Une fois n’est pas coutume, l’ONU consacre une semaine sur un bilan sanitaire des océans.

C’est l’histoire d’un poisson tout jeune, pris dans un filet. Il est cuit. Il ne survivra pas. Et il n’a pas eu le temps de se reproduire. Ce n’est pas malin. La pêche est en train de vider les océans. Soyons égoïstes, pensons à nos intérêts : le poisson nous nourrit : 17% au niveau mondial et il apporte la moitié des protéines aux estomacs des pays en voie de développement. Des milliards personnes dépendent des océans pour se nourrir en allant pêcher dans leurs eaux.

Or les bateaux de pêche des pays dits riches leur enlèvent le poisson de la bouche. Ils pillent leurs ressources.

Patauger dans la mer. La parcourir en voilier.

Imaginez le gain économique… si l’on compte le tourisme, le transport maritime, la pêche, l’aquaculture, les océans nous rapportent jusqu’à 6 milliards de dollars par an. Mais en ce qui concerne la pêche il y a une arrête dans le poisson. Pendant des années, on s’est félicité de l’augmentation des prises débarquées dans les ports. Preuve selon les professionnels que le ressource en mer était abondante. Et non, Preuve que les bateaux et les techniques de pêche sont devenu de plus en plus performants.

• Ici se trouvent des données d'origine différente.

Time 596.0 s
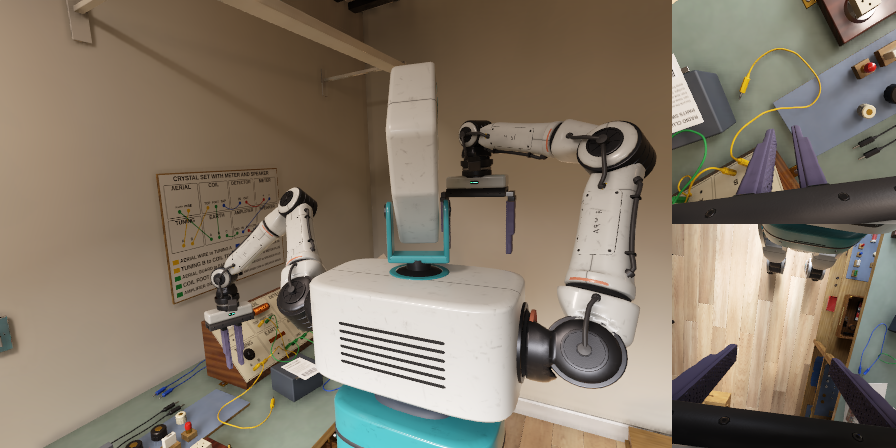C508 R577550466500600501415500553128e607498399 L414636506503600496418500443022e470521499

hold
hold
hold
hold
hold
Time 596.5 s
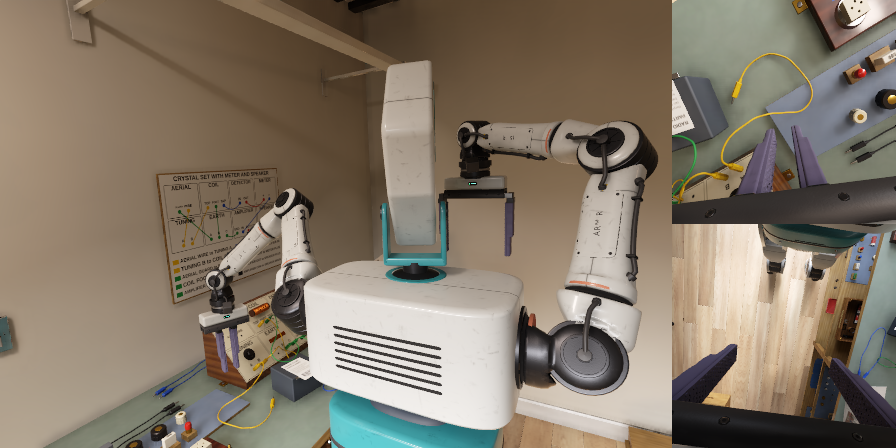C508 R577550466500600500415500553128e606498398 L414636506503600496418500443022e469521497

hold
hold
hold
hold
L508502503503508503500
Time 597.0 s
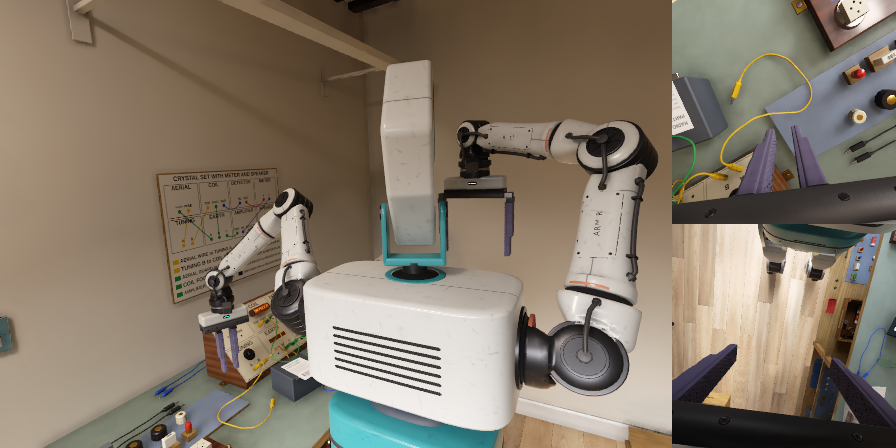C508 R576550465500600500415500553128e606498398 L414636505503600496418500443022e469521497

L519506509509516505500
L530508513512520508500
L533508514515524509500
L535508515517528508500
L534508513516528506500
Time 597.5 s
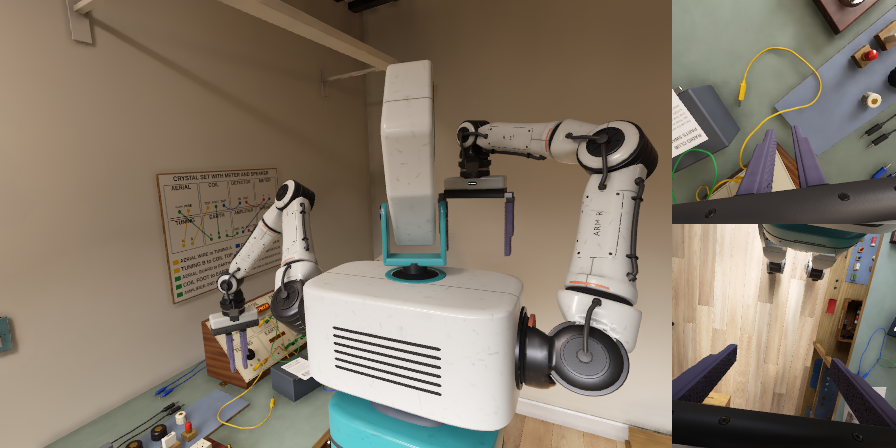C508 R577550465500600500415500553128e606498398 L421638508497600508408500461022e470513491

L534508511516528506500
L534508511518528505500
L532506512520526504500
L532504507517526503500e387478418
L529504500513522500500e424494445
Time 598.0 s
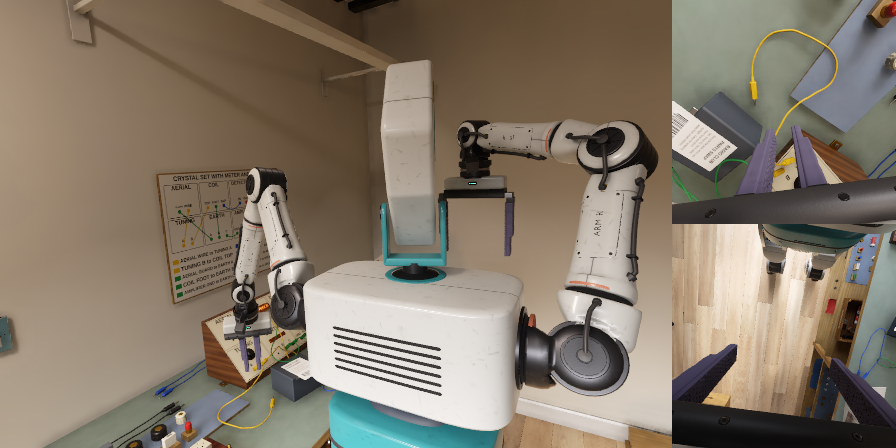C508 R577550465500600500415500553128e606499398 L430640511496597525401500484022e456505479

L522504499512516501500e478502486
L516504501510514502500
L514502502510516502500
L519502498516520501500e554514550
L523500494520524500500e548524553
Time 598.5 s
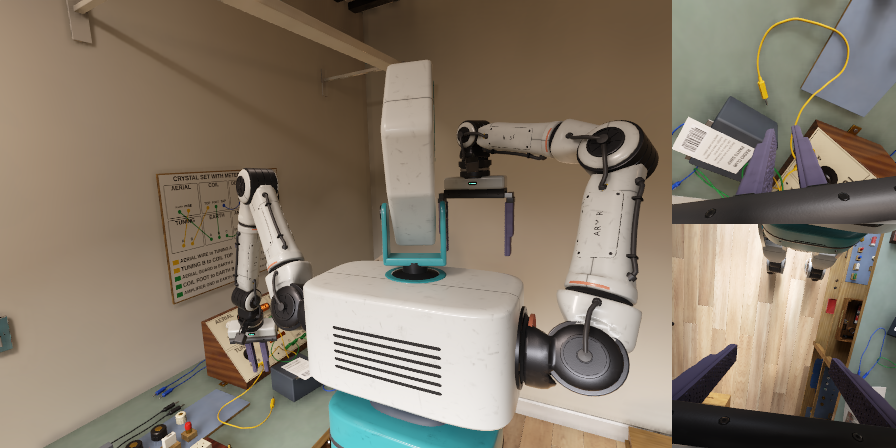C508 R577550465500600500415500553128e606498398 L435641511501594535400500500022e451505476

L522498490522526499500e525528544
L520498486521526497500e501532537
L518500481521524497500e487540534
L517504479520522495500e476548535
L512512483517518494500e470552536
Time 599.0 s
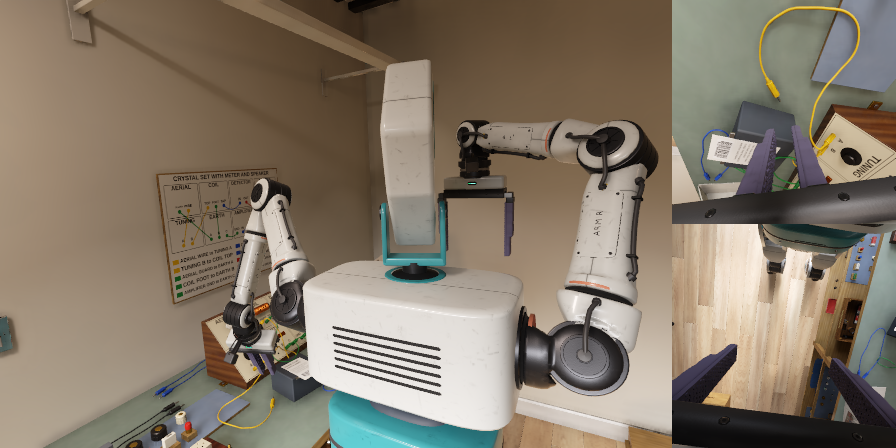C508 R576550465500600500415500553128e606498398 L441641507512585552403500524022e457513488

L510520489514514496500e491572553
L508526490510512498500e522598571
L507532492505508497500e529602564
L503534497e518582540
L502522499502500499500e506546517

Grace aux océans qui recouvrent plus de 70% de la planète. Nous respirons. Ils produisent la moitié de l’oxygène sur terre. Ils absorbent le quart de nos émissions de gaz à effet de serre. Mais… nous vidons les océans, le corail blanchit, la mer s’acidifie, Il se pourrait bien qu’un jour les océans soient égoïstes. Entre les glaciers qui fondent sur terre et les pôles, Plus 50 centimètres de hausse seulement et plus d’un million de personnes serait obligé de déménager, de quitter le littoral.